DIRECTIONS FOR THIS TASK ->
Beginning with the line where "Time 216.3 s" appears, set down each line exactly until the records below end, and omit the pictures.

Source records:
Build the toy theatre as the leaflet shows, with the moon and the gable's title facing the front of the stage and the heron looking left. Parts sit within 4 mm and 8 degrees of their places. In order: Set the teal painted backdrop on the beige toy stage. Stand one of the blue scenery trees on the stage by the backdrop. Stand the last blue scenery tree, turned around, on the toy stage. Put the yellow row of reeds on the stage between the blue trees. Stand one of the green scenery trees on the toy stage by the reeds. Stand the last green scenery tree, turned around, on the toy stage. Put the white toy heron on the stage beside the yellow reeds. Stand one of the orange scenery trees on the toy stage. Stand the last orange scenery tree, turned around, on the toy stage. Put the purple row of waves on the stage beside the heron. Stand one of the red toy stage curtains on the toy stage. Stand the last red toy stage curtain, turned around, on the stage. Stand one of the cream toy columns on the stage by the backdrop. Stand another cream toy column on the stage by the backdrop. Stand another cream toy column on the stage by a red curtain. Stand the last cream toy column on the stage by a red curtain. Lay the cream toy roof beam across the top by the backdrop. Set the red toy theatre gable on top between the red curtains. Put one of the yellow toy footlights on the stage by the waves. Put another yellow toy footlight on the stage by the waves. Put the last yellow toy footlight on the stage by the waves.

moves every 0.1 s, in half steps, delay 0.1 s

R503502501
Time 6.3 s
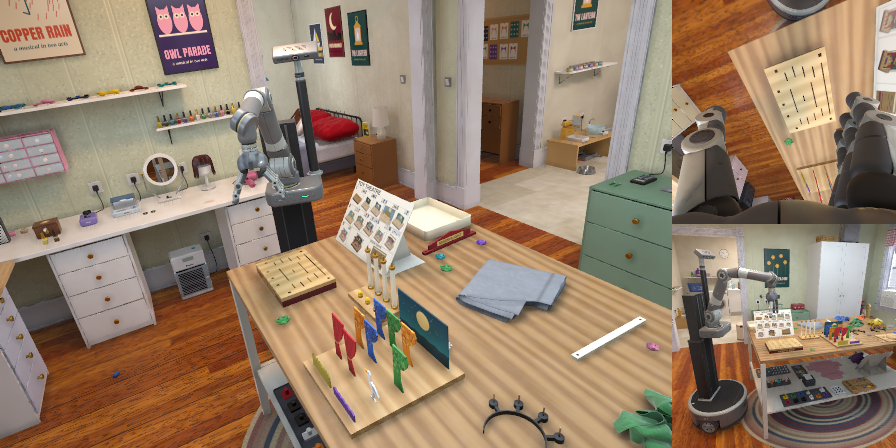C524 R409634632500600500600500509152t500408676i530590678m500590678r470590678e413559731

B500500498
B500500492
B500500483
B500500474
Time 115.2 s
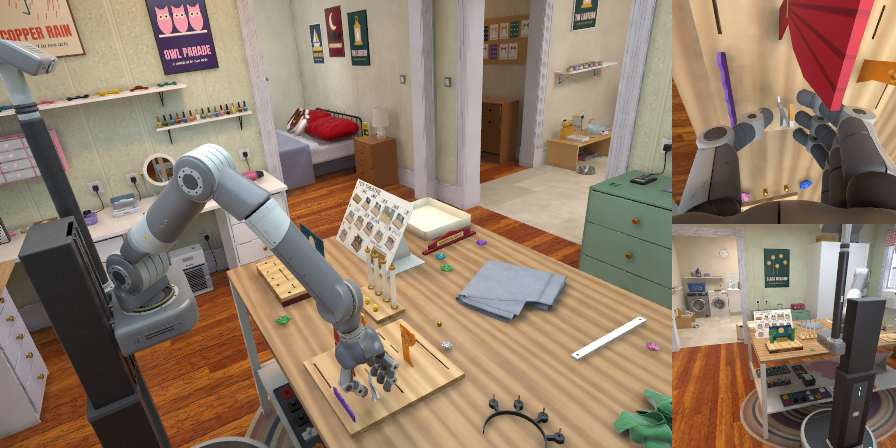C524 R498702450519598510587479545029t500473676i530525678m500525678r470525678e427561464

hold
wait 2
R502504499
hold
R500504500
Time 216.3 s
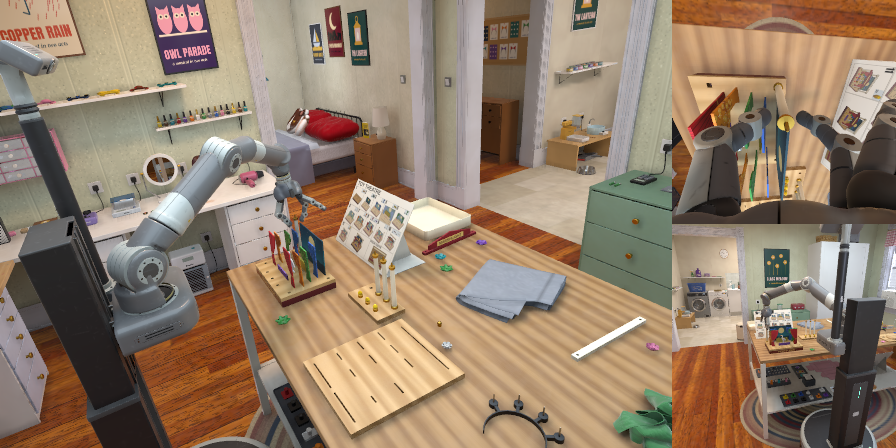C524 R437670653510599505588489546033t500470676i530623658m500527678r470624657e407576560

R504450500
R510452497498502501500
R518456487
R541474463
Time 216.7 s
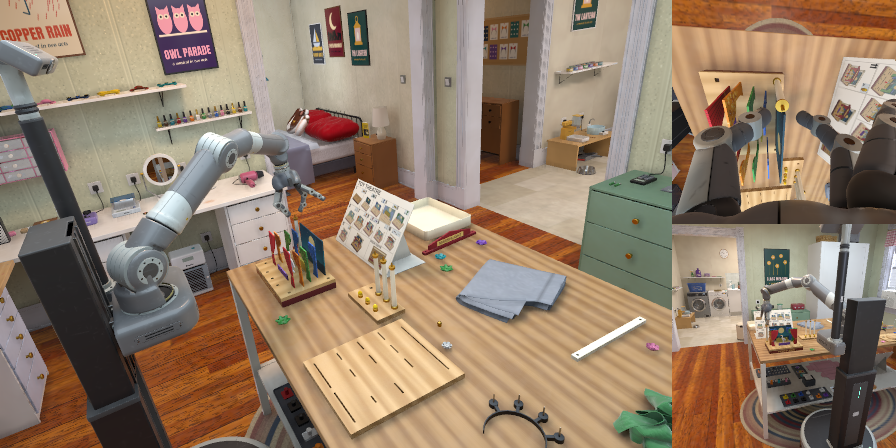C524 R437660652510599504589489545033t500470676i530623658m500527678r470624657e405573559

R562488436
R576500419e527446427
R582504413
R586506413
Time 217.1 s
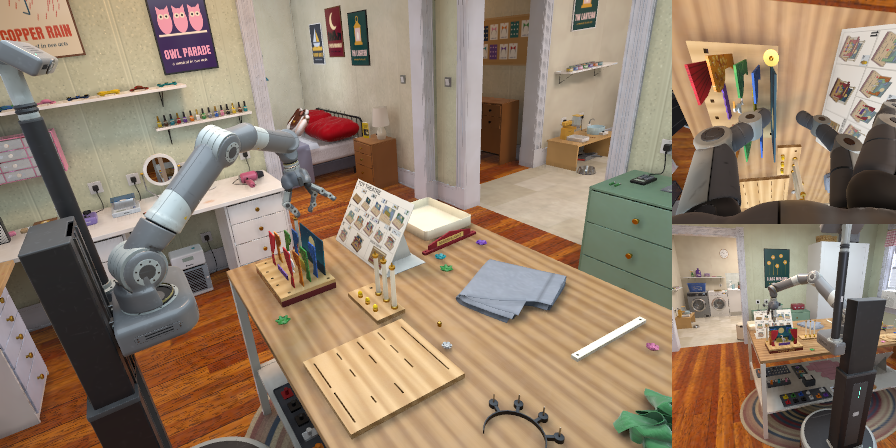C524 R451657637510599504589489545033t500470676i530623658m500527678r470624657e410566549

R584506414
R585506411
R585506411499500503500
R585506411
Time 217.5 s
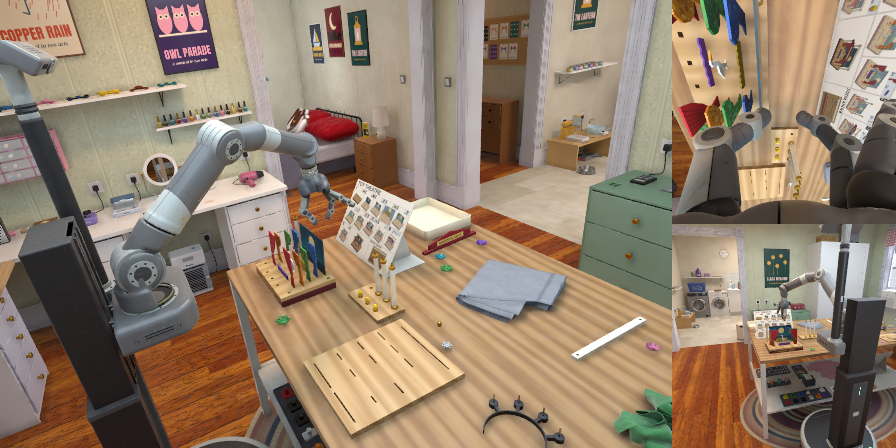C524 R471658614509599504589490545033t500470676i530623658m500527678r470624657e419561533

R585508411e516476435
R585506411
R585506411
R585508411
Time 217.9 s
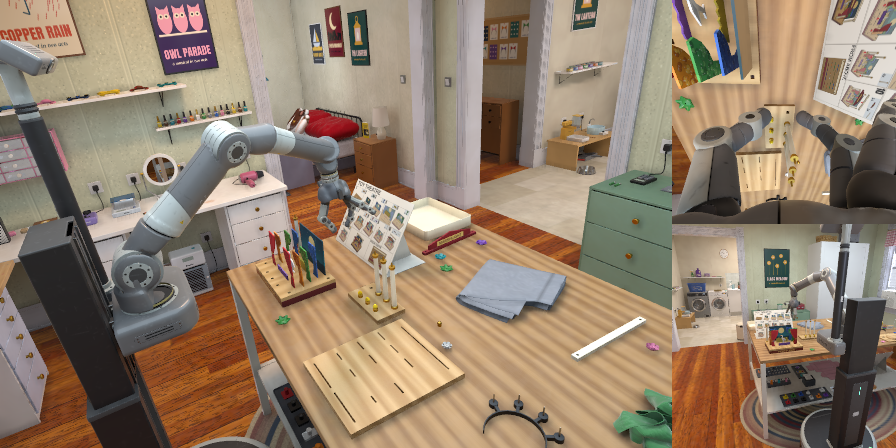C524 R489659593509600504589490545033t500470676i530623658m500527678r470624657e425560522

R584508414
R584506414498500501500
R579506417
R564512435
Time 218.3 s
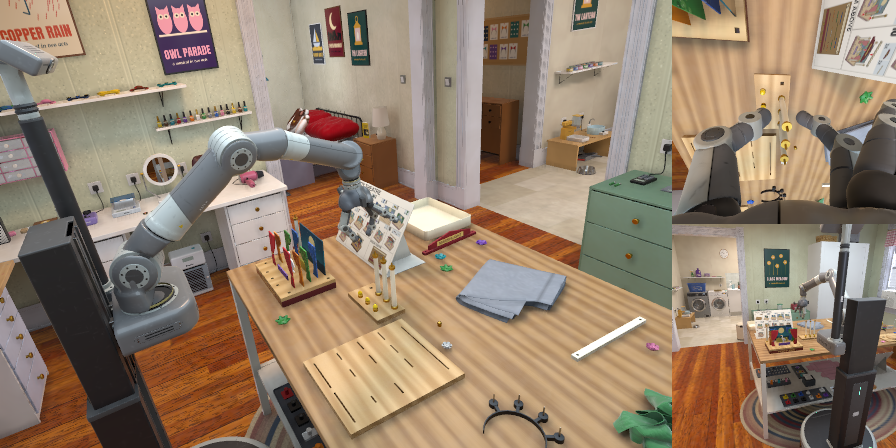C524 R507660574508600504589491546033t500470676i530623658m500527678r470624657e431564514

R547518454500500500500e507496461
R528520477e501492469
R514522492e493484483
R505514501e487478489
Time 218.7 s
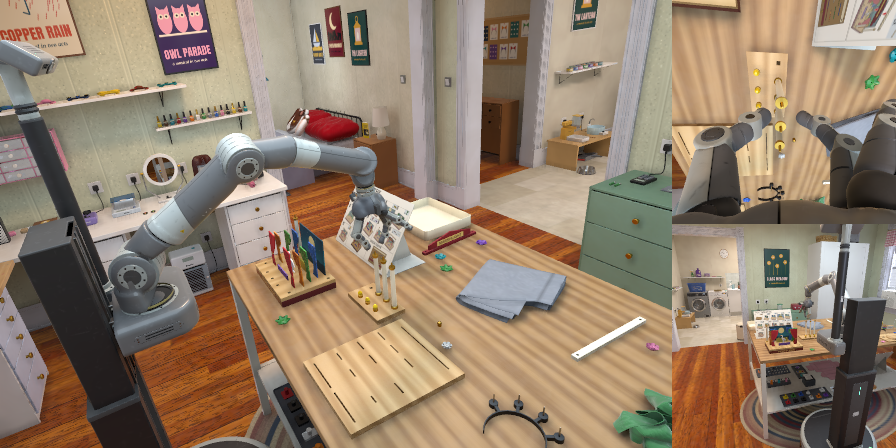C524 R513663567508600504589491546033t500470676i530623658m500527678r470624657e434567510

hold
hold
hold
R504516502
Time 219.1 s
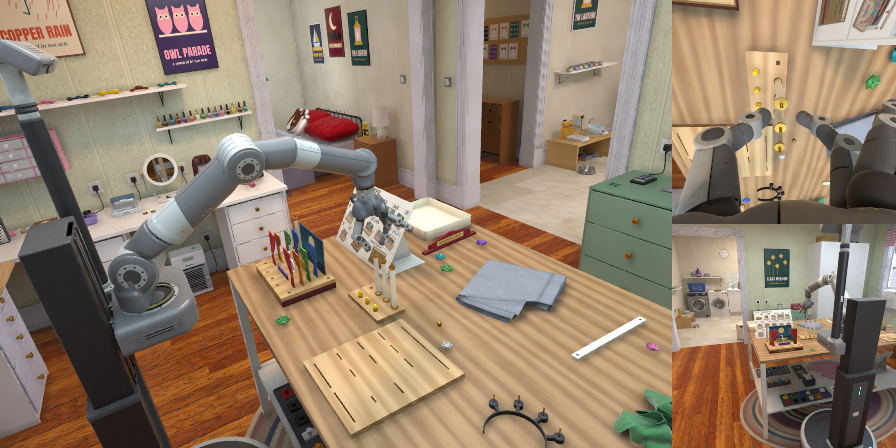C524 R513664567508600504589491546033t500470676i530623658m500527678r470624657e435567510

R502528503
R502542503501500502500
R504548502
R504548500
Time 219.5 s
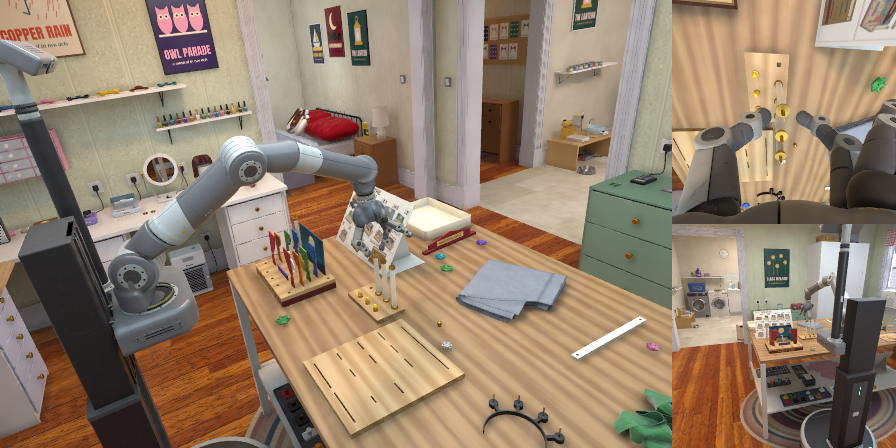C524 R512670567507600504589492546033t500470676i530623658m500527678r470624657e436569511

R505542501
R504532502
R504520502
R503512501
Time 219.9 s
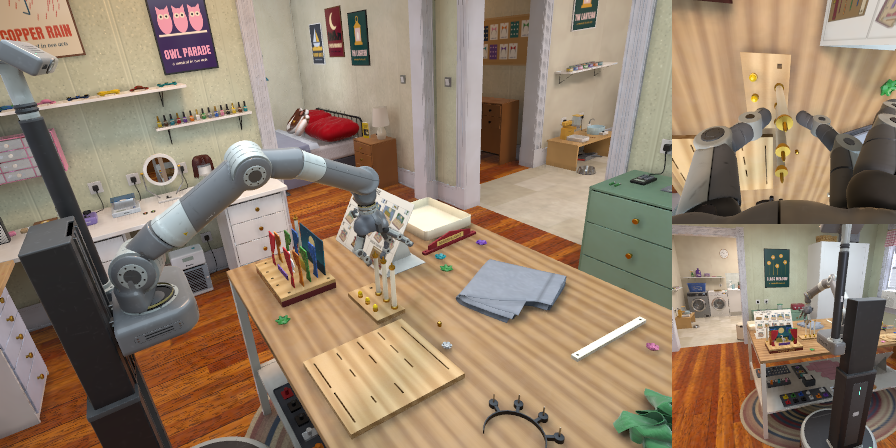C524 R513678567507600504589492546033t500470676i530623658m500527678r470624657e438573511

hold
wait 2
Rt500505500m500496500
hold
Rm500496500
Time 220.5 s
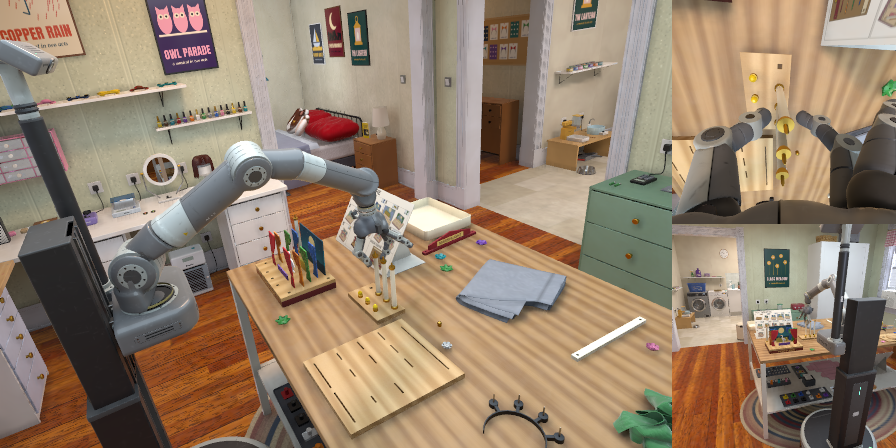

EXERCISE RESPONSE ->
Time 216.3 s
C524 R437670653510599505588489546033t500470676i530623658m500527678r470624657e407576560

R504450500
R510452497498502501500
R518456487
R541474463
Time 216.7 s
C524 R437660652510599504589489545033t500470676i530623658m500527678r470624657e405573559

R562488436
R576500419e527446427
R582504413
R586506413
Time 217.1 s
C524 R451657637510599504589489545033t500470676i530623658m500527678r470624657e410566549

R584506414
R585506411
R585506411499500503500
R585506411
Time 217.5 s
C524 R471658614509599504589490545033t500470676i530623658m500527678r470624657e419561533

R585508411e516476435
R585506411
R585506411
R585508411
Time 217.9 s
C524 R489659593509600504589490545033t500470676i530623658m500527678r470624657e425560522

R584508414
R584506414498500501500
R579506417
R564512435
Time 218.3 s
C524 R507660574508600504589491546033t500470676i530623658m500527678r470624657e431564514

R547518454500500500500e507496461
R528520477e501492469
R514522492e493484483
R505514501e487478489
Time 218.7 s
C524 R513663567508600504589491546033t500470676i530623658m500527678r470624657e434567510

hold
hold
hold
R504516502
Time 219.1 s
C524 R513664567508600504589491546033t500470676i530623658m500527678r470624657e435567510

R502528503
R502542503501500502500
R504548502
R504548500
Time 219.5 s
C524 R512670567507600504589492546033t500470676i530623658m500527678r470624657e436569511

R505542501
R504532502
R504520502
R503512501
Time 219.9 s
C524 R513678567507600504589492546033t500470676i530623658m500527678r470624657e438573511

hold
wait 2
Rt500505500m500496500
hold
Rm500496500
Time 220.5 s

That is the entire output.